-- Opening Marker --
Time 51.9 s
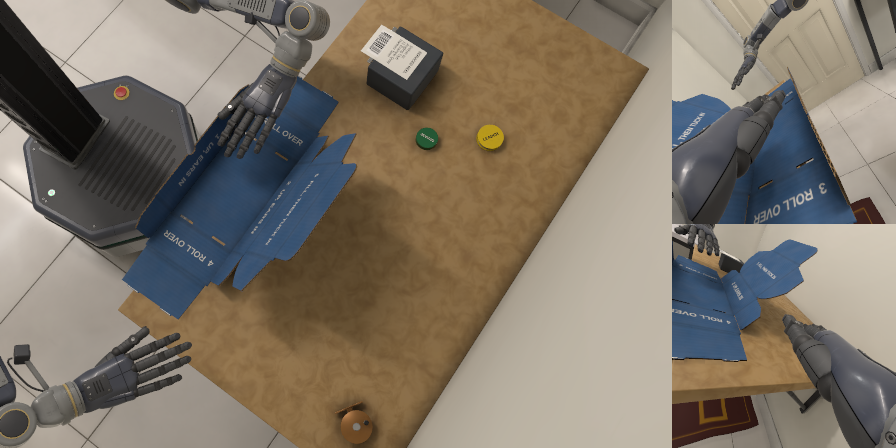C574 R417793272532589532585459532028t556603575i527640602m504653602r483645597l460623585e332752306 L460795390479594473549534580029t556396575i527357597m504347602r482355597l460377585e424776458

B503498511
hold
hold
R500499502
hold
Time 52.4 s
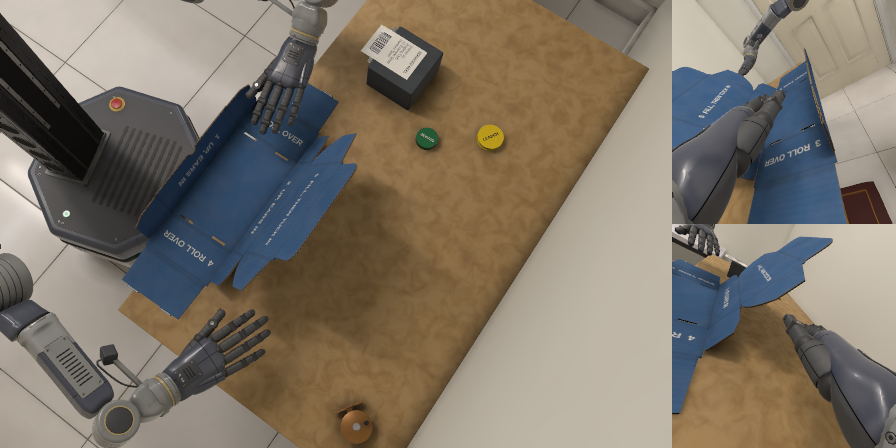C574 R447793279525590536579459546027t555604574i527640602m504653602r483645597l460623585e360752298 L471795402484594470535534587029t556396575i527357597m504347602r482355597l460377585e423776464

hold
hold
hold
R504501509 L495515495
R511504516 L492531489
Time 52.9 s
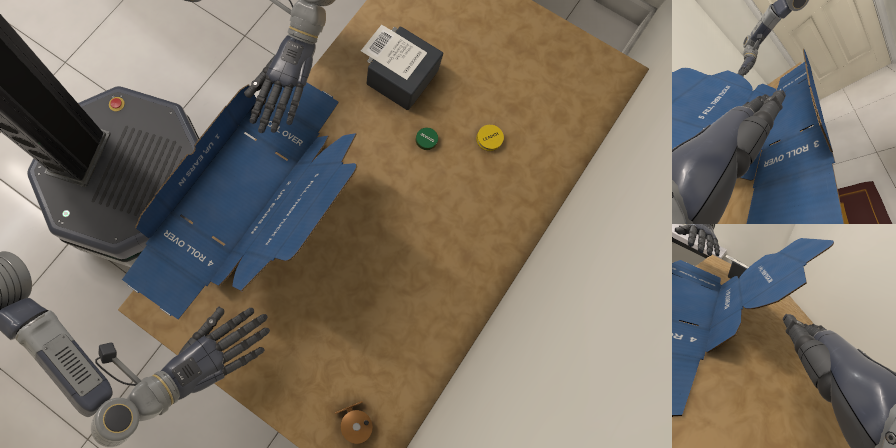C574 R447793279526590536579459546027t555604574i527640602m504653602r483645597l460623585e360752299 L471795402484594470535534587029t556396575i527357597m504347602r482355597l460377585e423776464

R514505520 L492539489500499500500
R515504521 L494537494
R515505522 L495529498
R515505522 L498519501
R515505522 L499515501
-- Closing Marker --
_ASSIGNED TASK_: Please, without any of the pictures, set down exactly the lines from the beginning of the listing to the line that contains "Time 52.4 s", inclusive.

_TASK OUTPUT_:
Time 51.9 s
C574 R417793272532589532585459532028t556603575i527640602m504653602r483645597l460623585e332752306 L460795390479594473549534580029t556396575i527357597m504347602r482355597l460377585e424776458

B503498511
hold
hold
R500499502
hold
Time 52.4 s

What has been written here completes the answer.